与此同时,半导体行业的境内并购似乎也开始呈现方兴未艾的局面。2017-2019年半导体行业的并购交易金额分别达到508.69亿元、739.03亿元、735.75亿元,超过2014年并购“井喷期”506.9亿元交易规模。

但并购交易规模的上升,或许更多的是发展重压下的躁动与不安。

首先,这两起大型并购交易是在当时特殊的时间和机遇下达成的,较难复制。高通于2016年启动对恩智浦的收购。为通过反垄断审查,恩智浦剥离了安世半导体,建广资产也因此获得收购机会。

这两起相关联的收购,都需要获得政府监管部门,尤其是中美两国政府监管部门的审批同意。从最终情况来看,虽然高通收购恩智浦获得通过的过程充满波折,但两起交易均被成功放行。

紫光集团对Linxens的收购,则显得相对简单,只需通过德国和法国相关政府部门审批同意即可,无需获得美国政府审批部门的同意。从政府审批角度来看,这两起交易没有改变中国半导体跨境并购受到半导体技术领先国家阻击的态势。

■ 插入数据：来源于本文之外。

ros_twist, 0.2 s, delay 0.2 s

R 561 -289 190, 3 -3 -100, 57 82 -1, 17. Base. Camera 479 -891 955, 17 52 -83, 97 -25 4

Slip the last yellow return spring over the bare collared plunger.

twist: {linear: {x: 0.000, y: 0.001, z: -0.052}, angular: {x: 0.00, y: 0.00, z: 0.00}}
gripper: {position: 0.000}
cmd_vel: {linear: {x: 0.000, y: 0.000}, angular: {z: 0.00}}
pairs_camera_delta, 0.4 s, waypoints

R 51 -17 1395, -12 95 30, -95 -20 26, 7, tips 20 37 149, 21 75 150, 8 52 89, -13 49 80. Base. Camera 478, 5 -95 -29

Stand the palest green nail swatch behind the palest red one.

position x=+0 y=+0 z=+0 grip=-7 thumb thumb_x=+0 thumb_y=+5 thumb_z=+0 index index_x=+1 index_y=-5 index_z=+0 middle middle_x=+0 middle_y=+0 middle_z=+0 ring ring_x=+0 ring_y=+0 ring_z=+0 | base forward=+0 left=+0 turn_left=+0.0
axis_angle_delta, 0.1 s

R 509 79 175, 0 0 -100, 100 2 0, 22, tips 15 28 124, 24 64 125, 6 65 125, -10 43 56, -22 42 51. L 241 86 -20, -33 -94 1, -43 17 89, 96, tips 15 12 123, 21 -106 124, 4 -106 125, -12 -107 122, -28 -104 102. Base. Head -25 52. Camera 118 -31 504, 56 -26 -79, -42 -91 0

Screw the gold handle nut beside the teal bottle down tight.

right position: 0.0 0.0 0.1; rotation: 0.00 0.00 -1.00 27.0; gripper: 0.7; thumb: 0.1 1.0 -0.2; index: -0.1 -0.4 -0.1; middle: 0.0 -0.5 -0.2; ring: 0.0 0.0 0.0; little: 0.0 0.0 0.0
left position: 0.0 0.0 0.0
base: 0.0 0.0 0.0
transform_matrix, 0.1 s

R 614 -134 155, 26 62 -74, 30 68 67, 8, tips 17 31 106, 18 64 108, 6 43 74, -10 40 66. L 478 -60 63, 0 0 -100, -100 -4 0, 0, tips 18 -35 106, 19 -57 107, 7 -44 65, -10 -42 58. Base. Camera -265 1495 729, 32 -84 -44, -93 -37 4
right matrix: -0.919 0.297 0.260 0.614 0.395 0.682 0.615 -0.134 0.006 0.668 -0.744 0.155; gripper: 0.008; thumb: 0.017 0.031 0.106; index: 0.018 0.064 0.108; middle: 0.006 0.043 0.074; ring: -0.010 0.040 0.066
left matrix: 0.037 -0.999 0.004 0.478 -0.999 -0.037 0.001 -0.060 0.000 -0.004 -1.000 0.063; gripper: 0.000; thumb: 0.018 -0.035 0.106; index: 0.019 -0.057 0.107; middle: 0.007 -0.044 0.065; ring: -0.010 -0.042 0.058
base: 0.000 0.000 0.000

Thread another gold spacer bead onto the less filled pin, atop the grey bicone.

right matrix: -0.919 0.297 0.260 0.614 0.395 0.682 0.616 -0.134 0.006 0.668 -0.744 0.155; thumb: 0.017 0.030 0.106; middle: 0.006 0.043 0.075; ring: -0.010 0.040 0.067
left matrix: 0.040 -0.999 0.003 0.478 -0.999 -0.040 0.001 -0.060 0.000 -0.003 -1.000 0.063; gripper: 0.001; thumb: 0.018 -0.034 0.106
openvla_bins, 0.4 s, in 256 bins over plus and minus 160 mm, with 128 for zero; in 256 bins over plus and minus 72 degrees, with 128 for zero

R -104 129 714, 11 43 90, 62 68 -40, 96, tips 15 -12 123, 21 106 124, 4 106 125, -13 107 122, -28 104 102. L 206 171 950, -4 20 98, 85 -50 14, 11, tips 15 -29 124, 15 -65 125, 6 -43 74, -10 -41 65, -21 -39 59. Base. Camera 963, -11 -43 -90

2017年跨境并购交易总额为182.86亿元,如果剔除建广资产27.6亿美金的交易(折合约179.4亿元人民币),剩下的交易金额只有3.46亿元。2018-2019年的情况也大体相似。

这种情况表明,此时的跨境并购已不再是主动出击就能获得成功。

其次,是以前年度跨境并购的余波推高交易金额。2017-2019年,半导体上市企业百亿规模以上的并购交易有6起,除前述两起新发生的跨境并购之外,其余3起均与前年度跨境并购交易的后续收官工作相关:韦尔股份作价150亿元收购华创资本持有的北京豪威;闻泰科技 331.24亿元对价收购建广资产持有的安世半导体以及紫光国微180亿元收购紫光集团持有的Linxens。如果将这些“重复”计算的项目剔除,这3年的并购交易金额将大幅下降。